Подхожу к кухне, прошу поесть. Свинина с картошкой — тоже не худо.

В закрытой штабной машине над картой Васильев, Немцев, Сытник, Курепин. Лениво потрескивая, чадит свеча. На потолке сближаются и расходятся огромные черные тени от склонившихся над столом голов.

— Почему не спите, товарищи? Васильев поворачивается от карты:

— Была такая песенка: «Я лягу спать, а мне не спится». Недавно Петренко заходил. Разведчики пленного приволокли. Танков в лесу, говорит, сотни две, не больше. С ними две батареи и еще артиллерия на высотах вдоль узкого прохода, по которому нам идти… Дорога цветов… Вон как у Курепина на карте все роскошно разрисовано.

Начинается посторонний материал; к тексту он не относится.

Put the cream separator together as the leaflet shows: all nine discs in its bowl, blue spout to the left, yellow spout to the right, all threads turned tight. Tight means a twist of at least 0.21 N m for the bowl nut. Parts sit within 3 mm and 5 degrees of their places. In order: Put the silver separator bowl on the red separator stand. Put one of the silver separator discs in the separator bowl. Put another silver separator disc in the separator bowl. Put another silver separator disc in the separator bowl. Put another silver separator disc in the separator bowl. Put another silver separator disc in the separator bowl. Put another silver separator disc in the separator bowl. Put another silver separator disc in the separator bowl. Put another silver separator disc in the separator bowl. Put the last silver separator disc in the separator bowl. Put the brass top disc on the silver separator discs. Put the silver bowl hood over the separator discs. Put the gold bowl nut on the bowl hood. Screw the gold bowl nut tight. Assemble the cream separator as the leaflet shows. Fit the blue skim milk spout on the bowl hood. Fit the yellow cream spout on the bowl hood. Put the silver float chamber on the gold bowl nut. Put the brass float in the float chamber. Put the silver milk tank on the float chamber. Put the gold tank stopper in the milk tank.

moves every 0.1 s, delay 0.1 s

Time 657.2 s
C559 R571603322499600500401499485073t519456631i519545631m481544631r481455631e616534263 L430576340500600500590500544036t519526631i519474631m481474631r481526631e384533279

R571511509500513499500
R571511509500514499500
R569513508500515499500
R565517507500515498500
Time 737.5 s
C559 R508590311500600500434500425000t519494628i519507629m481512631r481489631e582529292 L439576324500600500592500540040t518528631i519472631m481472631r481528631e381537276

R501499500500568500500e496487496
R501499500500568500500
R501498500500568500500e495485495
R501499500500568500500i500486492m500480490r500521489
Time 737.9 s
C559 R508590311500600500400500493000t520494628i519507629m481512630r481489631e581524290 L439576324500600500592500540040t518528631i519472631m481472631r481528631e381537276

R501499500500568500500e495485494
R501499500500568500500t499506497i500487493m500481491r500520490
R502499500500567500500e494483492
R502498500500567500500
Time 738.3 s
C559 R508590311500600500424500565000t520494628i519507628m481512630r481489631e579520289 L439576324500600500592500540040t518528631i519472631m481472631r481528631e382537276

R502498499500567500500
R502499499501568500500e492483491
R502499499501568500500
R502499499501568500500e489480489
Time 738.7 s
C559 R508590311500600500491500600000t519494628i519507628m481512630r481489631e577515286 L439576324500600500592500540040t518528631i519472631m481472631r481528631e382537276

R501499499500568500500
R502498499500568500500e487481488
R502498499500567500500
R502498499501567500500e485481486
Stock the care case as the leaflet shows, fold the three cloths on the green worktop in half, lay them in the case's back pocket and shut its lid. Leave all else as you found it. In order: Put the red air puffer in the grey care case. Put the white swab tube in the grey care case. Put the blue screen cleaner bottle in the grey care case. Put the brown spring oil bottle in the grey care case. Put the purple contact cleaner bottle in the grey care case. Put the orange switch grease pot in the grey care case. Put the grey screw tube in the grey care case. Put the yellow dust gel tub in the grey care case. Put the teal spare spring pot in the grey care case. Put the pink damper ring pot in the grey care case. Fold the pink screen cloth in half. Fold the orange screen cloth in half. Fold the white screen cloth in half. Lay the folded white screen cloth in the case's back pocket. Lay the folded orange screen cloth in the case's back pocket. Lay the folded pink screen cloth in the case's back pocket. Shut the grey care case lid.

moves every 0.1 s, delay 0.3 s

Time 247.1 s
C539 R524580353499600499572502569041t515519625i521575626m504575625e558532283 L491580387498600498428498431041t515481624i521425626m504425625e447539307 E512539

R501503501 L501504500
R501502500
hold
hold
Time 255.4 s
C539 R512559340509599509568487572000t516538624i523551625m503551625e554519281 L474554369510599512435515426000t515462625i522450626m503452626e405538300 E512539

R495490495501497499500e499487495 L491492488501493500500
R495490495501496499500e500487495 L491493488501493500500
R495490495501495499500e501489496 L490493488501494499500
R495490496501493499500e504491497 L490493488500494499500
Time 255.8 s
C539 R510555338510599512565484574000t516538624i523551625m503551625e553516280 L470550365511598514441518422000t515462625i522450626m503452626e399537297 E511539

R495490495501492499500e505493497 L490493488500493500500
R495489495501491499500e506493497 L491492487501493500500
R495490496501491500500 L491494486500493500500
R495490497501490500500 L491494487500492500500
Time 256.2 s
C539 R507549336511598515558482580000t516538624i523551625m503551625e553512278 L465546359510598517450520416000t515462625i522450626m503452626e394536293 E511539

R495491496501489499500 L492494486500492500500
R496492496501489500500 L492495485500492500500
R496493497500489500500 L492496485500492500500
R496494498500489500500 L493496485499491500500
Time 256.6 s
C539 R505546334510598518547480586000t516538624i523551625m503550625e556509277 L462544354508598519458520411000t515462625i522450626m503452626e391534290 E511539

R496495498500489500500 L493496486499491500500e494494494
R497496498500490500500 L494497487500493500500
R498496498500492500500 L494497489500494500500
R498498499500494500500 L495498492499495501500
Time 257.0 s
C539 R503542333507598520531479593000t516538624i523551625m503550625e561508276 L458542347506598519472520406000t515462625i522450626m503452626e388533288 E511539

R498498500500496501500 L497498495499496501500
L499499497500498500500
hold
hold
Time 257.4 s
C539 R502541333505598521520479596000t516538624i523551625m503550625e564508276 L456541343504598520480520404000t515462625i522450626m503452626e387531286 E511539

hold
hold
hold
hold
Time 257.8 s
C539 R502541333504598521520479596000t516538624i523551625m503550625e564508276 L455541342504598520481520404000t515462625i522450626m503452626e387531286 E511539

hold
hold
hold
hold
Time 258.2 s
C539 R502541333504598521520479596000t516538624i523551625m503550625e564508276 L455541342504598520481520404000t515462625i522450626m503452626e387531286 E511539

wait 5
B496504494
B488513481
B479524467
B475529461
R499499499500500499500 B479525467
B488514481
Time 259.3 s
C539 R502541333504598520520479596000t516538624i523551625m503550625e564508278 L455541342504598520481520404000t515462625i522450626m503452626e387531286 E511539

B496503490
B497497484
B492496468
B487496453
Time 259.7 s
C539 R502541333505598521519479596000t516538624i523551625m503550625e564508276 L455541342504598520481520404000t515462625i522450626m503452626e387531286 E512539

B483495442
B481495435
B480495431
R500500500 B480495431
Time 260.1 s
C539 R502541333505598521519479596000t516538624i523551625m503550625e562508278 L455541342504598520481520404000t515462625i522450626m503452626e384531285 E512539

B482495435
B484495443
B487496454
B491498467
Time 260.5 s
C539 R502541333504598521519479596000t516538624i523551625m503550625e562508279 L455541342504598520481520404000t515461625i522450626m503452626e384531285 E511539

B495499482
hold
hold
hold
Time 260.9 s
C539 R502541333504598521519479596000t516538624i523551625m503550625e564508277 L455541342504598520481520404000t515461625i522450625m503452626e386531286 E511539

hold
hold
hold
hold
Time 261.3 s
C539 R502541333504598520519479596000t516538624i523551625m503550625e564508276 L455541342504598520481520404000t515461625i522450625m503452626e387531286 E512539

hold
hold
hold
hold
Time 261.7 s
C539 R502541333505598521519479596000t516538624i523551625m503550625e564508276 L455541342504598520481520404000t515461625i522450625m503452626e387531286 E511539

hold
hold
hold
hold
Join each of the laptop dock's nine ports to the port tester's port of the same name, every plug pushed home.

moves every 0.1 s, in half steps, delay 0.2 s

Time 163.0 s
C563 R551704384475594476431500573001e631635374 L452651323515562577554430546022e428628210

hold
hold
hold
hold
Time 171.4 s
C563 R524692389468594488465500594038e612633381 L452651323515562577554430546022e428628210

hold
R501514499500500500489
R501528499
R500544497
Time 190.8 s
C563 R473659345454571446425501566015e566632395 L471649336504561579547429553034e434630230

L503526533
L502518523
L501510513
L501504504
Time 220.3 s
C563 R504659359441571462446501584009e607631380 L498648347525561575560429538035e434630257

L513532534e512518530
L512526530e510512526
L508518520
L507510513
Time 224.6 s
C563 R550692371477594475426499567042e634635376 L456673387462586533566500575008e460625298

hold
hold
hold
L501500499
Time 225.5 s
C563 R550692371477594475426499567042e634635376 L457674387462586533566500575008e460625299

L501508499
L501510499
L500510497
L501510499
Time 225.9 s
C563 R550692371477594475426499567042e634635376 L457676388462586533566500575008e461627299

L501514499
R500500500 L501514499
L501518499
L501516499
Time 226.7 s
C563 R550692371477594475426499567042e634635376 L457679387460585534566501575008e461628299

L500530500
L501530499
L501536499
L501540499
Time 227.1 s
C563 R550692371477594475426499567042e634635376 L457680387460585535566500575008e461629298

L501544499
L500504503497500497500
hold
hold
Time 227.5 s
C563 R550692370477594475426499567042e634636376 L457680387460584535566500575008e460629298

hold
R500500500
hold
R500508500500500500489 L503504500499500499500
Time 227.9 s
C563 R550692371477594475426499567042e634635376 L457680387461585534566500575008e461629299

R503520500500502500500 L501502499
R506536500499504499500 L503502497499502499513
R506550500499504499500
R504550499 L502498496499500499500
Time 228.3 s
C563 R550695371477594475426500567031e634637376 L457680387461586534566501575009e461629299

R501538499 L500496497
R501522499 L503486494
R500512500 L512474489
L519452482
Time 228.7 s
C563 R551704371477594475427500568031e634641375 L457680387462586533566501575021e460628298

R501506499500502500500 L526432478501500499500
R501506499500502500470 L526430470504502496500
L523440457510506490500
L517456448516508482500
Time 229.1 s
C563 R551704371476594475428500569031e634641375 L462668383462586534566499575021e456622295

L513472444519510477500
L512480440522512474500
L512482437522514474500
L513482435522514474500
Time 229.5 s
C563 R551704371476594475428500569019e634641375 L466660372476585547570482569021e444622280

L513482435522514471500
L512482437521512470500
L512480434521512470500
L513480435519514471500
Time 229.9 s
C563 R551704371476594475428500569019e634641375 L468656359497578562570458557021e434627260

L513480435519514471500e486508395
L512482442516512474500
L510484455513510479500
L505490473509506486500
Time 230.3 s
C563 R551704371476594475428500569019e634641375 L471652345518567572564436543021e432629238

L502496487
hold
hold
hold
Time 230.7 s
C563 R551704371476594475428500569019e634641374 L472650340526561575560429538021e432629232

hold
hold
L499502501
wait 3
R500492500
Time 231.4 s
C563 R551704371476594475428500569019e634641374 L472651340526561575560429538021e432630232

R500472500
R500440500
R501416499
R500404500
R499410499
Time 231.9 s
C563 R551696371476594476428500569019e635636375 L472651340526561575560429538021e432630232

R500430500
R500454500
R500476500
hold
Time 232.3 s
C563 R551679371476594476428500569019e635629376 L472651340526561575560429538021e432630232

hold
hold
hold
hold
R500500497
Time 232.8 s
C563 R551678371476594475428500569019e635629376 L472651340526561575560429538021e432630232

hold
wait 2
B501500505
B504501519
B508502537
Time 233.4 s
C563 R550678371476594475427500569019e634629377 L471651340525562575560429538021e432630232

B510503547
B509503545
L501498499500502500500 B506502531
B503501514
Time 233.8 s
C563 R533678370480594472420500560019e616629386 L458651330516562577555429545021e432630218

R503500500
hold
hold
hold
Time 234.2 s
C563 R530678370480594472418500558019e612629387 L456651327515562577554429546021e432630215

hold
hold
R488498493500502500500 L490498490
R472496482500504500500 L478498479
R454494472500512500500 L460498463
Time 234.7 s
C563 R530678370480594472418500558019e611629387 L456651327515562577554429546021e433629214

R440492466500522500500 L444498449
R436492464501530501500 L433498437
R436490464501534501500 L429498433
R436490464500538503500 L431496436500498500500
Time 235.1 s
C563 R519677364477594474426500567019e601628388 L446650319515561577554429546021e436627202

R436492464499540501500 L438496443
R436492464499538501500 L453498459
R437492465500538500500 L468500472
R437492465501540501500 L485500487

Я протиснулся к столу. На карте между двумя синим карандашом прочерченными овалами, внутри которых условные обозначения танков, две острые красные стрелки. Левая — Волков, правая — Сытник. Эти стрелки едва не задевают тоненькие строенные синие черточки — знаки немецких батарей.

После того, как посмотришь на карту, можно не спрашивать, почему не спят командиры.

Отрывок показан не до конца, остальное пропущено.